Castella cake or bread as I call it is very similar to our maderia cake but without the butter. It is a fatless sponge but uses bread flour instead of plain. There are lots of similar recipes throughout Europe. If you don’t have a wooden box, use a loaf pan instead. In one of the videos in youtube the demonstrator has made an improvised ‘box’ by placing a smaller ready prepared cake pan inside a larger one The gap left at the sides is filled in with corrugated card boardbox panels wrapped in foil. This allowes the smaller pan to fit in snuggly and the wrapped panels also act as insulation. I’ve not made castella but I regularly make fatless sponge or fatless genoise for my fresh fruit and cream desserts. Baking in a dark cake pan rather than a light one will achieve a darker outter crust as shown in pictures of castella. The colour in castella is probably due to the caramelization of the starch syrup and high quantity of sugar which is used in the recipe. The high amount of sugar, plus the number of eggs gives the crumb it’s moist texture. Since the recipe uses bread flour and no leavening, the rise is obtained through the whisking method. As with regular fatless sponge making, it is better to beat the egg mixture on a low speed for longer rather than beat vigorously which causes the texture to be full of large holes.

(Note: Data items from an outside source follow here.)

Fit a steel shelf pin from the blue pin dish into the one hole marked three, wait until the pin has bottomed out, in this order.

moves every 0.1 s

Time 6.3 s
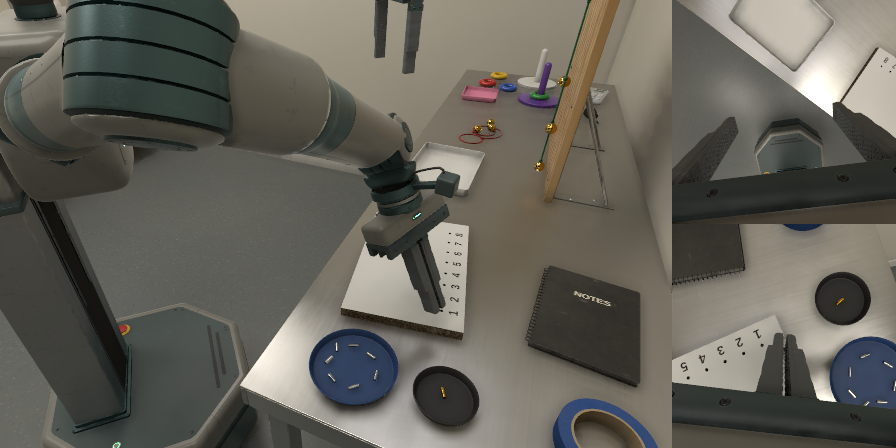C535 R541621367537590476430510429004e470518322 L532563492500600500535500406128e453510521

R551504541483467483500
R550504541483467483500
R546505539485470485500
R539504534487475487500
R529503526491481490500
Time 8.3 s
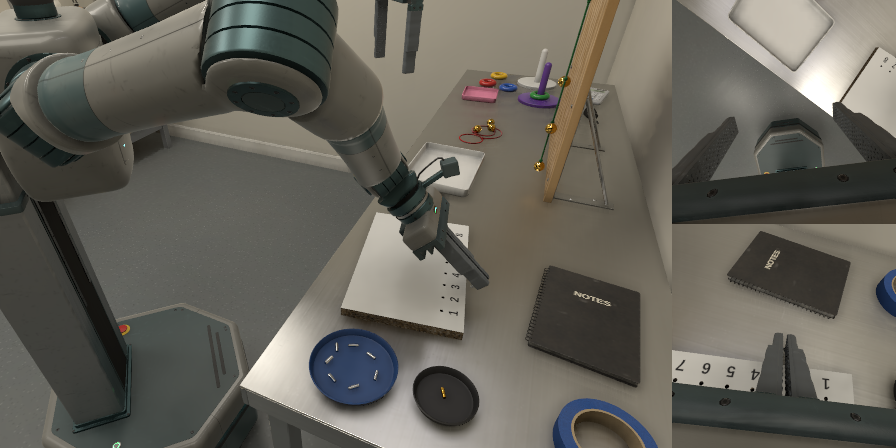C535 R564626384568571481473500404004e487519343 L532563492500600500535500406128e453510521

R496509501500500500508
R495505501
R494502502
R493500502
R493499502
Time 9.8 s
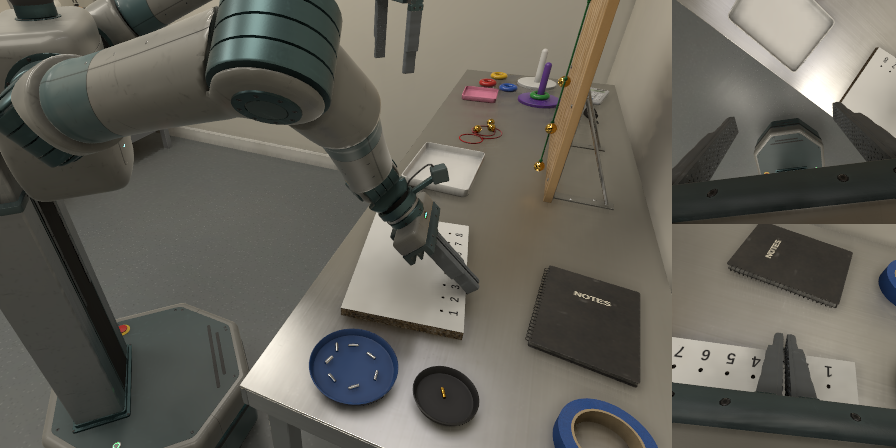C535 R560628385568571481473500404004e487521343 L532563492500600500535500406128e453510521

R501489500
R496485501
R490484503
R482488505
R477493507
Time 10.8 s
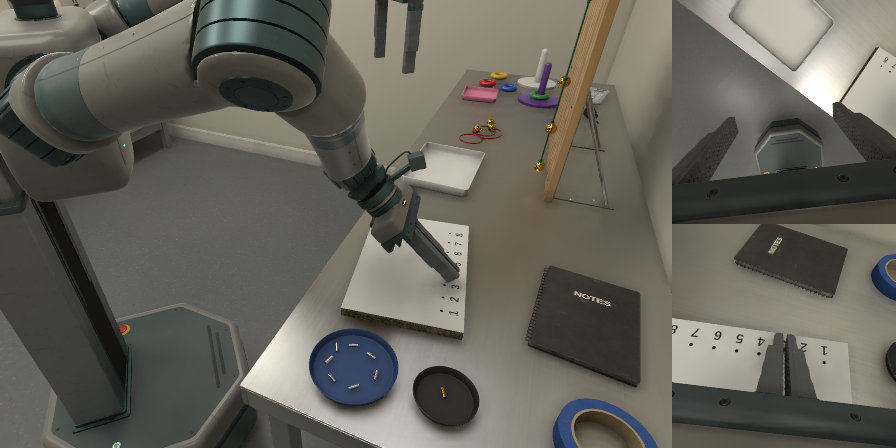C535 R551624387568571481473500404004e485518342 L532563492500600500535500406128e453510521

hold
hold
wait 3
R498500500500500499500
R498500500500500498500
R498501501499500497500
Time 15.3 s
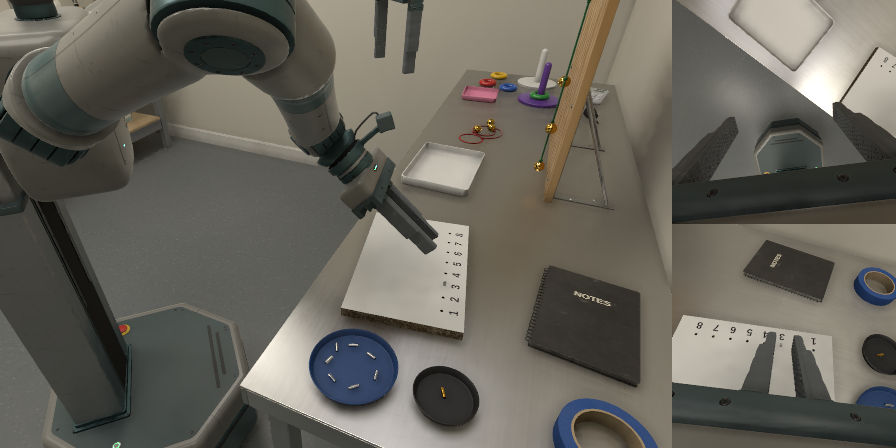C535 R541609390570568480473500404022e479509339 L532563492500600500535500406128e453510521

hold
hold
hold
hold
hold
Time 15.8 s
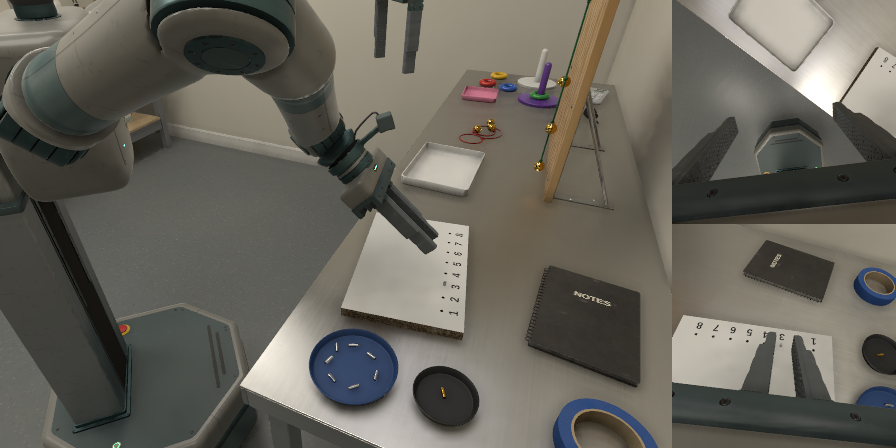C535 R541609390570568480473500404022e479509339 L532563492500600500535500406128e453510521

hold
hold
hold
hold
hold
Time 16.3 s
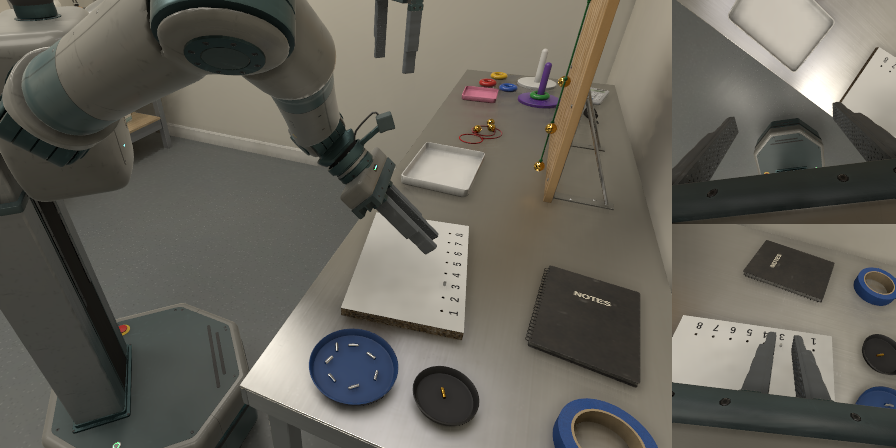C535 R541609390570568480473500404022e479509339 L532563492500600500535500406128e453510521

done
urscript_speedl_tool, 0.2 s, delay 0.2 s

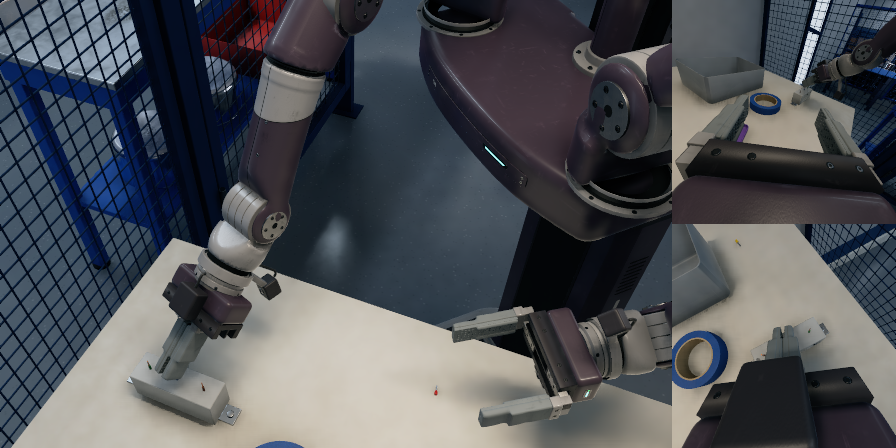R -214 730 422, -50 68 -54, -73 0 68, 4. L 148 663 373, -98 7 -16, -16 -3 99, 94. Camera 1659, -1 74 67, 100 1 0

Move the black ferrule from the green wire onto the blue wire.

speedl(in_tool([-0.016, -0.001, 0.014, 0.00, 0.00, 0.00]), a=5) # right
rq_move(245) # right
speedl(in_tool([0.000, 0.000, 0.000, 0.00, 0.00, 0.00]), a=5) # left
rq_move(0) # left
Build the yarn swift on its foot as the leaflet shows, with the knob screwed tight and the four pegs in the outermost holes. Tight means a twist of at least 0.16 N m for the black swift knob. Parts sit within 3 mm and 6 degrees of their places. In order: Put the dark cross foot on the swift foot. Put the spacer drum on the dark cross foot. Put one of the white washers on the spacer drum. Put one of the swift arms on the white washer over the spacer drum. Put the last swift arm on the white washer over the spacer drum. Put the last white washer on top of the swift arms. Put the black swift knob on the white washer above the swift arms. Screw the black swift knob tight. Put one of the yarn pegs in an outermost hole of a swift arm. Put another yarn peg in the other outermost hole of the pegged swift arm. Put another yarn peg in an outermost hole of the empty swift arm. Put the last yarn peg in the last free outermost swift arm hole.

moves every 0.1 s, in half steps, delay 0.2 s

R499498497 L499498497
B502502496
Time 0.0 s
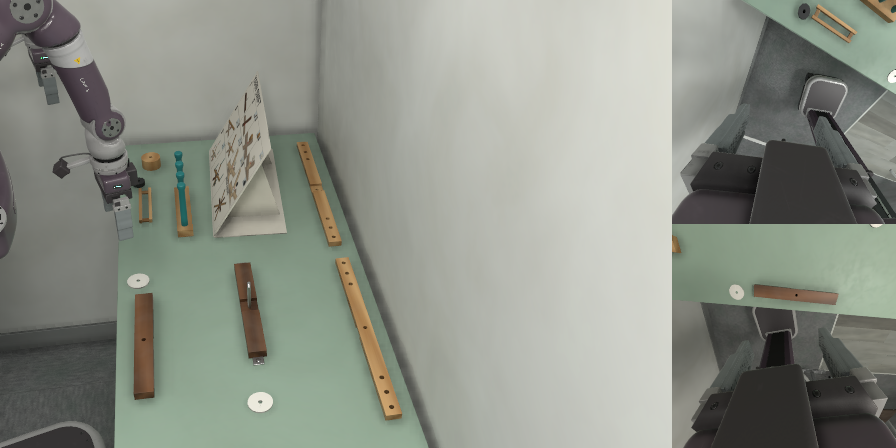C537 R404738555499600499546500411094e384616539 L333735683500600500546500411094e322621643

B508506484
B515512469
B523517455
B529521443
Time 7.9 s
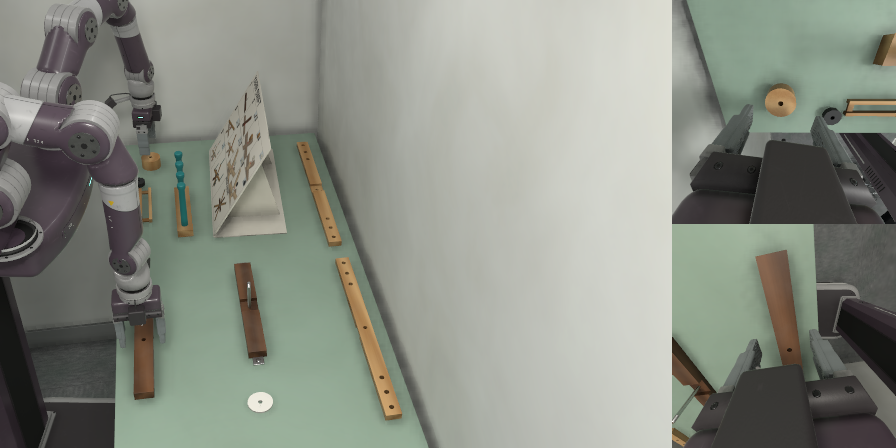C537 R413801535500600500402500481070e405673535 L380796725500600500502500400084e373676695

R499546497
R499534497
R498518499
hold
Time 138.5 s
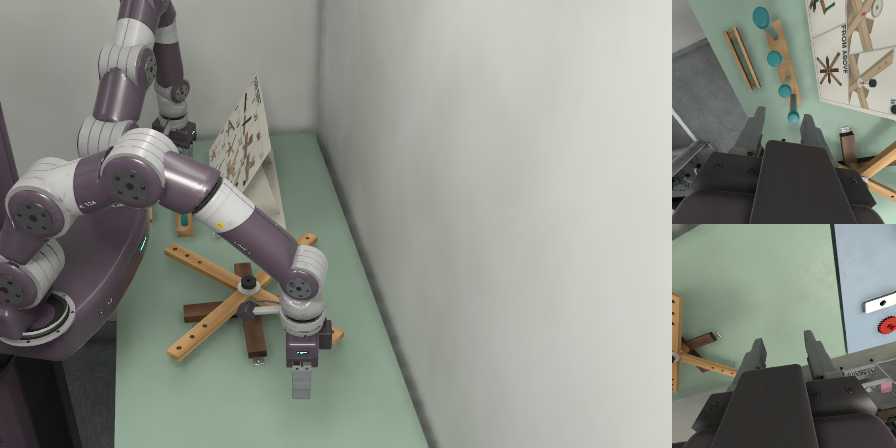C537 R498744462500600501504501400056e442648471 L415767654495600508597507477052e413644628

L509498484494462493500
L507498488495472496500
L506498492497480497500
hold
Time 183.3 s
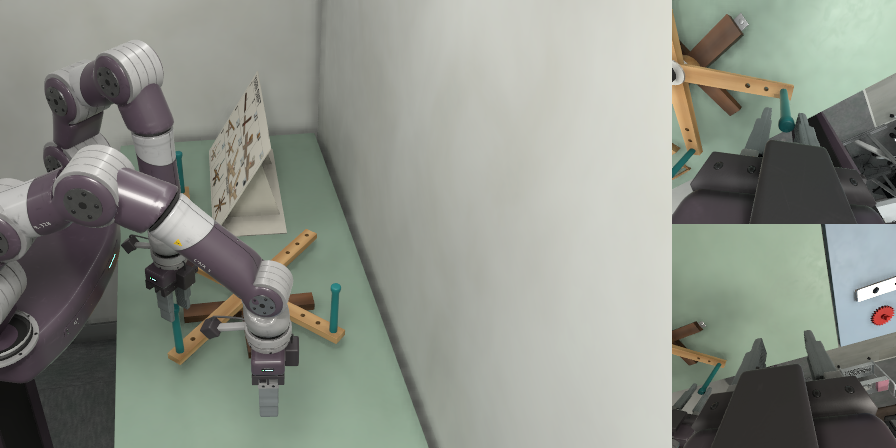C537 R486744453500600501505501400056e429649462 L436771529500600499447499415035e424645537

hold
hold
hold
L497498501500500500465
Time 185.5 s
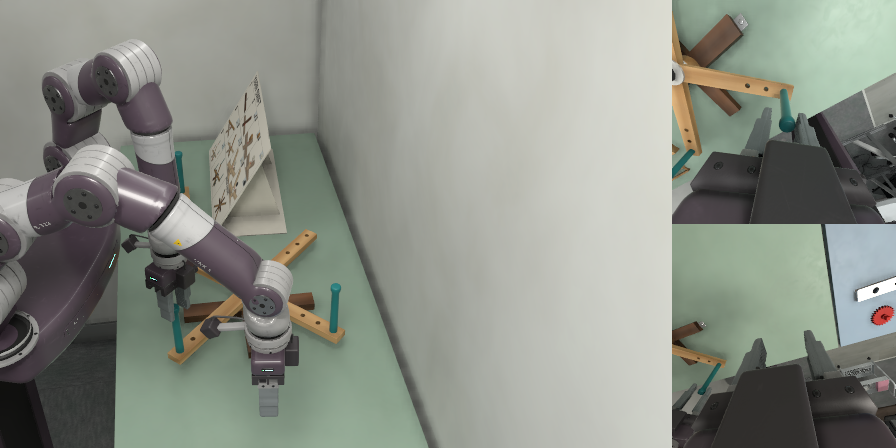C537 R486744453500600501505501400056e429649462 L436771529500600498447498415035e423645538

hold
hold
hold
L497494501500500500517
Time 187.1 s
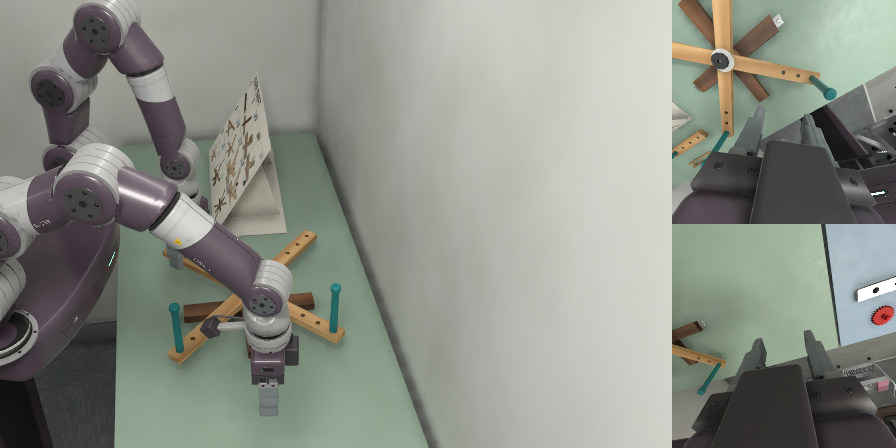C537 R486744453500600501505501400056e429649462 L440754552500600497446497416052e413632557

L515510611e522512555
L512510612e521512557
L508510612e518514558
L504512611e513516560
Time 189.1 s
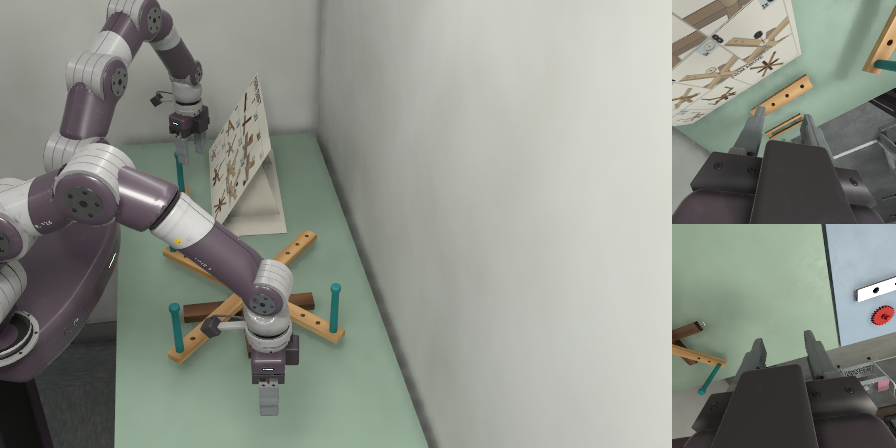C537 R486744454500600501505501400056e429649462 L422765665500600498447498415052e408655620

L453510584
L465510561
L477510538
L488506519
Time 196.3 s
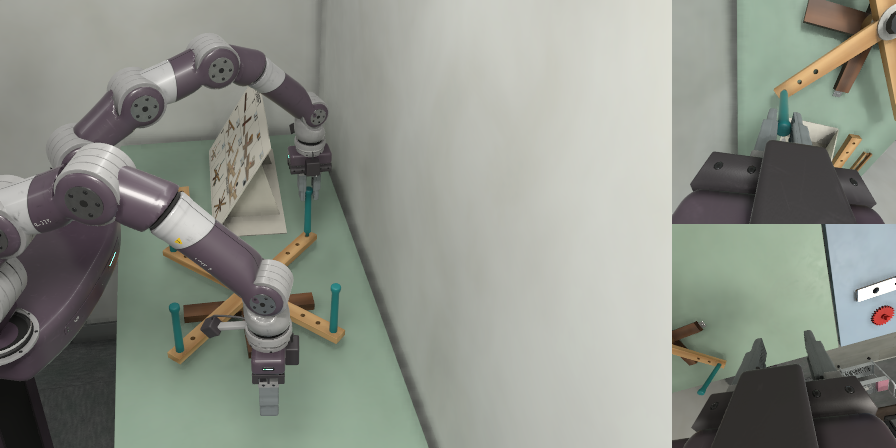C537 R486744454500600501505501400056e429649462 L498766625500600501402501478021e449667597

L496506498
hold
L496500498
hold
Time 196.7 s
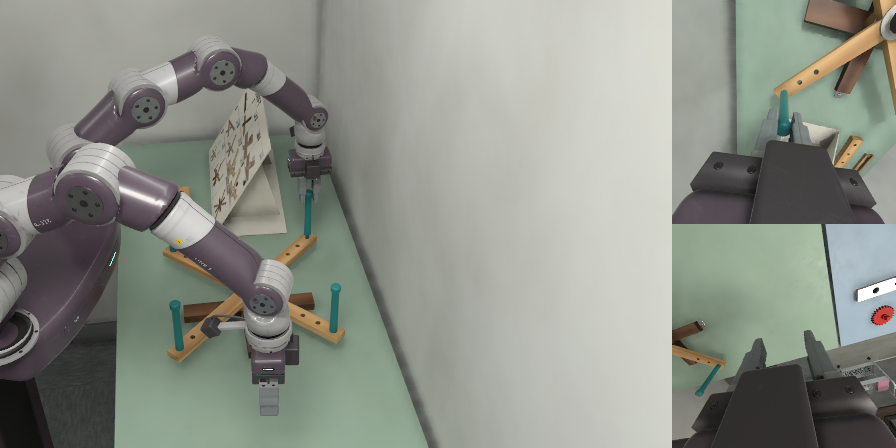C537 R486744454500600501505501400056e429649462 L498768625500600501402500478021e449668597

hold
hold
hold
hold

Thats all I can tell you about this cake or those similar to it. If you really want to try baking it in a wooden box why not email the NZ company which produces them and ask whether they have world wide outlets. I’ve seen something similar occasionally advertised on Amazon and ebay. Not every one can bake successfully in them as you can read from these reviews:
http://www.foodlovers.co.nz/forum/read.php?3,66970
However that may be more due to preparation of the box rather than the quality.